Однажды Генерал командует «Сальта!» и поднимает правой рукой платок, который должен, подпрыгнув, схватить Бонапарт. Это впервые, когда Генерал произнес команду по-итальянски. Она вырвалась у него случайно. Пес не выполнил приказа, потому что не понял смысла команды. Генерал объяснил, что она означает. Весь этот и последующие дни он время от времени извлекал из кладовой памяти похороненные там итальянские слова. Ему вспомнилось, как с малых лет он разговаривал на итальянском с матерью и на русском с отцом. Именно поэтому ему запало в голову, что все женщины Петербурга разговаривали по-итальянски, а все мужчины — по-русски. За один месяц он вместе с псом повторил сотню итальянских слов. Больше всего потрясло Генерала, когда неожиданно у него вырвалось: «Аморе мио». Это были те самые слова, которые часто говорила мать, прежде чем пожелать ему доброй ночи. Тогда он задумался, почему только сейчас дают знать о себе те капли итальянской крови, что бежит в его венах. И вспомнил, как в начале военной карьеры не хотел, чтобы другие молодые офицеры знали о том, что его мать — итальянка, дочь того самого приехавшего в Петербург посредственного скрипача, который выдавал себя за великого флорентийского артиста, носившего ту же фамилию, хотя на деле не был даже его дальним родственником. Генерала не утешало и то, что дед отличился, храбро сражаясь в чине полковника против турок. И только сейчас он с симпатией и даже с восхищением и уважением думал об этой странной личности, закончившей свой путь отшельником в горах Кавказа.

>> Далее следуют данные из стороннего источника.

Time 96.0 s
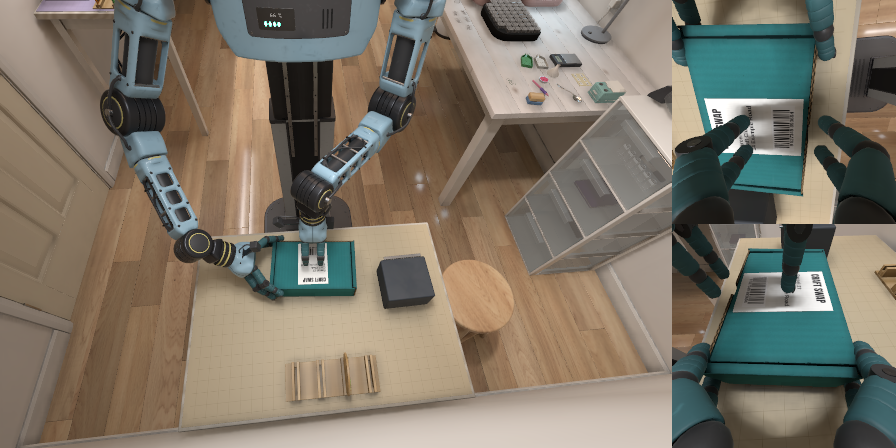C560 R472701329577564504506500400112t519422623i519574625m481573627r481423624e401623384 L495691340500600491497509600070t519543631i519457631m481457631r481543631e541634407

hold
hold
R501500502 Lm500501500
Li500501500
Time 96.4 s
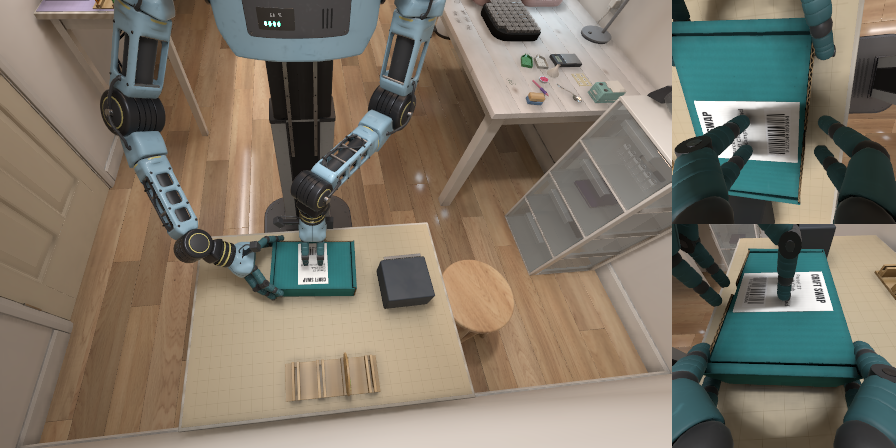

В те дни, наполненные воспоминаниями, главным образом, о матери, он приказал слуге почистить пианино, которое стояло в центре зала, погребенное под слоем исторической пыли. Поэтому ежедневно тишину дворца нарушало звучание инструмента, клавиатуры которого касались трясущиеся руки дряхлого слуги. По ночам из салона доносились звуки каких-то ритмичных шлепков: что-то мягкое падало на деревянную поверхность. Сперва Генерал не спрашивал слугу о природе этого шума, пытаясь самостоятельно разобраться, размышляя об этом и строя ночами всяческие предположения. Любопытство пересилило, и он позвал слугу.